Paralelamente a hablar con todas las personas que cité antes, también charlé con otra gente conocida que conoce a alguien que sabe de otra gente que trabaja para un contacto que tiene en Azopardo. Una de ellas, quedó en averiguarme cuándo el trámite estuviera listo.
El 14 de enero me llamó mi amigo al celular. "El pasaporte tuyo te lo mandan por correo y el de tu señora va a estar mañana. Ya está. Cuando los tengas avisame", dijo. "Gracias, no sabés el peso que me sacás de encima", contesté aliviado por la buena noticia.
Al otro día, mientras estaba trabajando, me contactó la otra persona conocida a la que le había consultado. Me dijo que los pasaportes ya los habían emitido y que fuera a buscarlos a Azopardo. En forma rápida y sin pensar un segundo, salí corriendo del trabajo y fui directo hacia aquel edificio porteño.
En consonancia con lo que me enseñaron en la escuela de periodismo, la reflexión que hice fue la siguiente: si dos fuentes que no se conocen entre sí, coinciden en dar la misma noticia, la información es "casi" fidedigna. Por lo menos, en principio, así lo creía yo.
Alrededor de las 13.30 hacía unos 32 grados centígrados. El asfalto de la calle Azopardo estaba hirviendo. La fila que salía de una de las puertas de entrada llegaba a la calle.

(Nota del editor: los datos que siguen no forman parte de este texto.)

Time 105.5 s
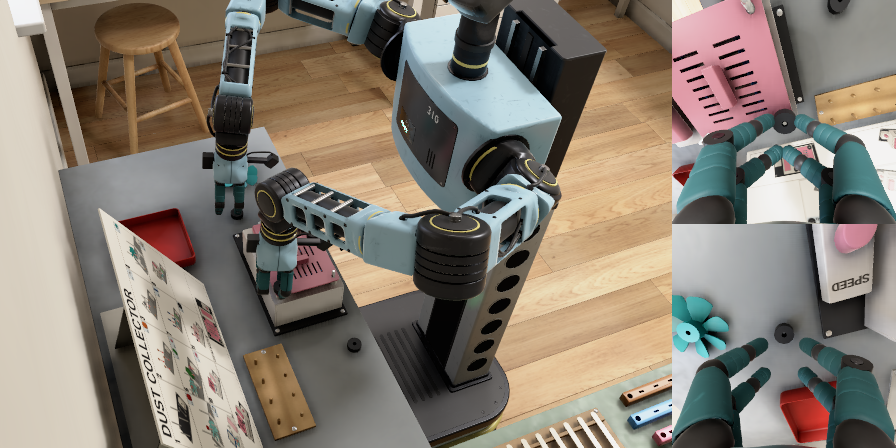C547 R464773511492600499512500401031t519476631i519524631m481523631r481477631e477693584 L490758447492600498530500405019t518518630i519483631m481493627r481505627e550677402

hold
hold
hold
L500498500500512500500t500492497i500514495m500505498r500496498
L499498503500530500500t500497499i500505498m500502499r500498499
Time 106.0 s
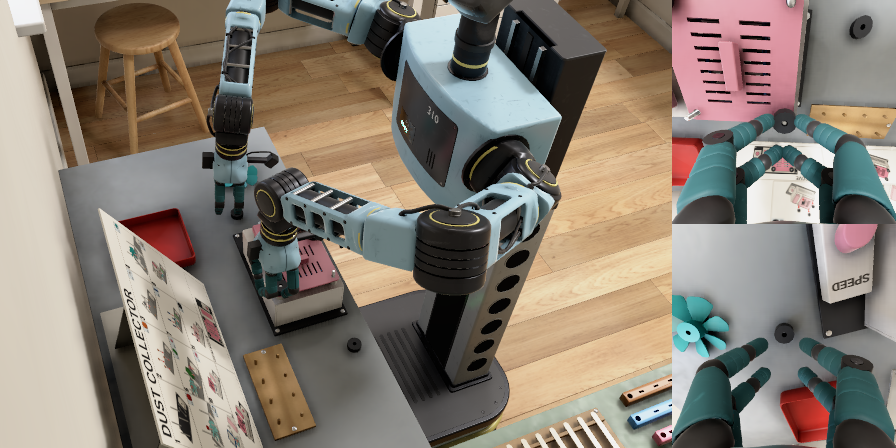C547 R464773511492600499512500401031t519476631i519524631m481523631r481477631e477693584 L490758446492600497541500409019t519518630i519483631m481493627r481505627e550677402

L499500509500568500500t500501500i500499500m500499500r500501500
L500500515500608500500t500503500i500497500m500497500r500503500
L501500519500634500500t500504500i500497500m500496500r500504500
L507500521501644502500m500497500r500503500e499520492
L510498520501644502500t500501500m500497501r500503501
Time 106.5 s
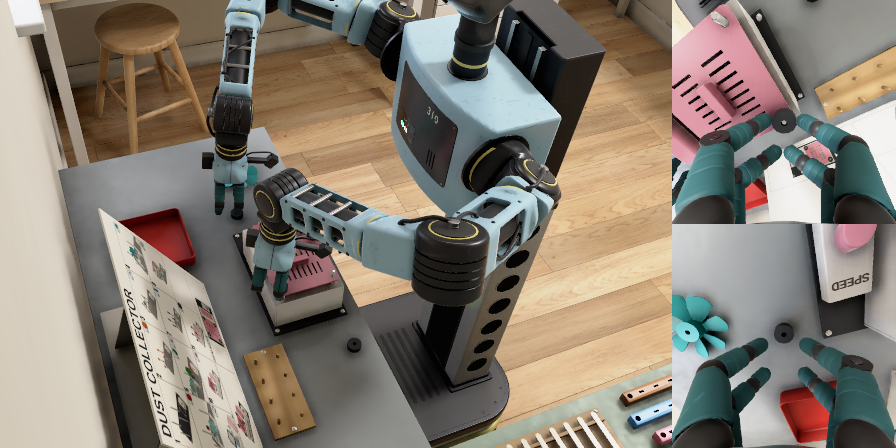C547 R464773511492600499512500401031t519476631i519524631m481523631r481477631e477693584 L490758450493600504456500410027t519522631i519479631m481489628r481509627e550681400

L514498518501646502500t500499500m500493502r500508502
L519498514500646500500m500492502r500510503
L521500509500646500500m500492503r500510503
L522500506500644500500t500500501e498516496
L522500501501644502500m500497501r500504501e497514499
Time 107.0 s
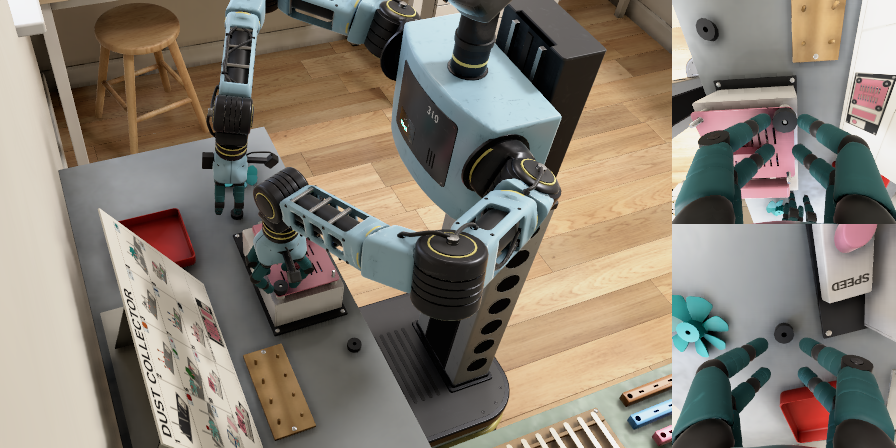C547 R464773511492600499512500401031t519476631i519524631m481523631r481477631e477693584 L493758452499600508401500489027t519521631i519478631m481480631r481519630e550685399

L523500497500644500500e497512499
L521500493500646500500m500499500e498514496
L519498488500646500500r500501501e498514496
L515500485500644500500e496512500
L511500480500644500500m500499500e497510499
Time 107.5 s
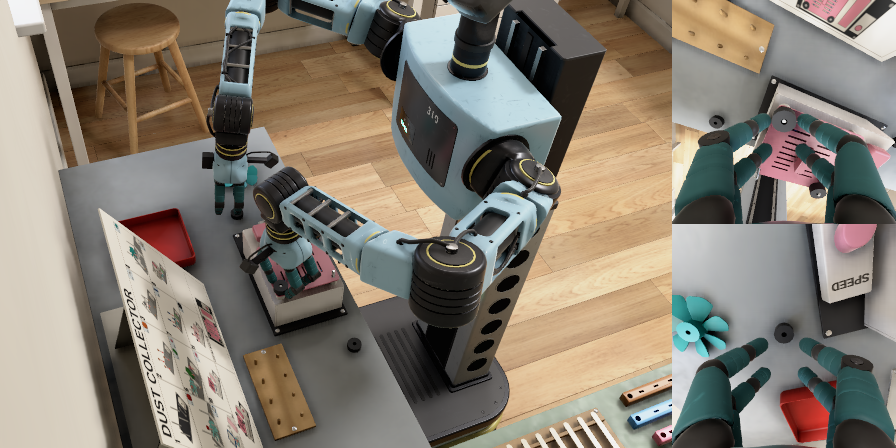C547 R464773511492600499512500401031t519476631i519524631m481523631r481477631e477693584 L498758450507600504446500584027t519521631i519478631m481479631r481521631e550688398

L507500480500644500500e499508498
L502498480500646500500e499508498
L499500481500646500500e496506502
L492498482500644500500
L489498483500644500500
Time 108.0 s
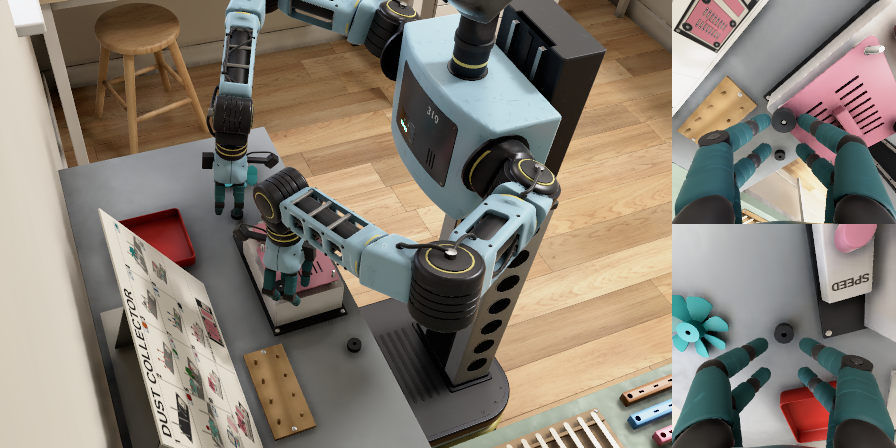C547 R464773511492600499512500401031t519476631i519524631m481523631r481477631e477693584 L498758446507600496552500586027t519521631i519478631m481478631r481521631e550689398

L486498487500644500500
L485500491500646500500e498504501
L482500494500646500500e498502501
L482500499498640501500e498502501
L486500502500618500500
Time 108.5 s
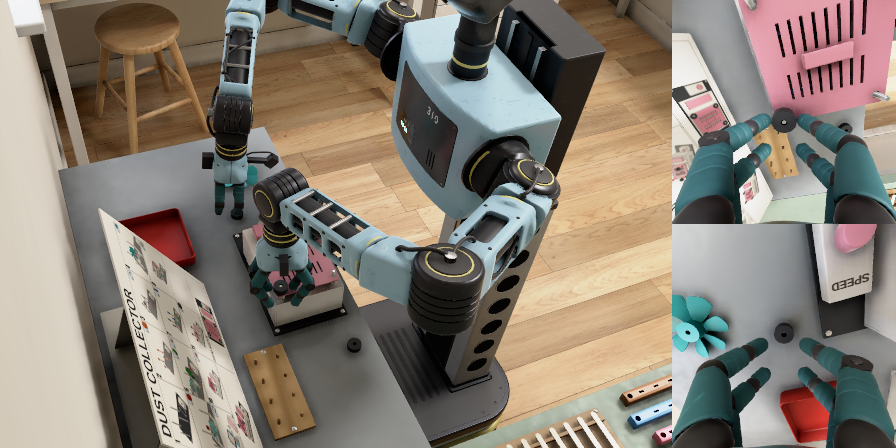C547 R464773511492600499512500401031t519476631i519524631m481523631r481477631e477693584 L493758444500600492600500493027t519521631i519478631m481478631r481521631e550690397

Y otra hilera de gente daba vuelta la esquina. Es decir que una de las colas terminaba literalmente en la calle. Me coloqué atrás del último, un flaco pelado, medio tostado, que parecía estar de vacaciones. Se lo notaba relajado.
Estaba sin almorzar. Eran las 14 y la fila avanzaba a un ritmo superlento, mientras el sol nos pegaba de refilón, ya que los edificios de alrededor lo tapaban. Luego de estar más de una hora y media esperando para entrar en la oficina donde se retiran los documentos terminados, me puse a hablar algo con el muchacho de adelante. "La verdad es que está complicado lo mío. Van a ser tres meses que inicié el trámite y todavía no me llegó. Espero tener suerte", comenté. "¿Tanto tiempo? Qué cosa rara. Yo hace quince días que lo inicié, y en la página de internet dice que lo tengo que venir a buscar acá", respondió el pibe. Parecía un chiste de mal gusto para mi, pero un rato después esta persona se iba de aquel lugar con el pasaporte en la mano.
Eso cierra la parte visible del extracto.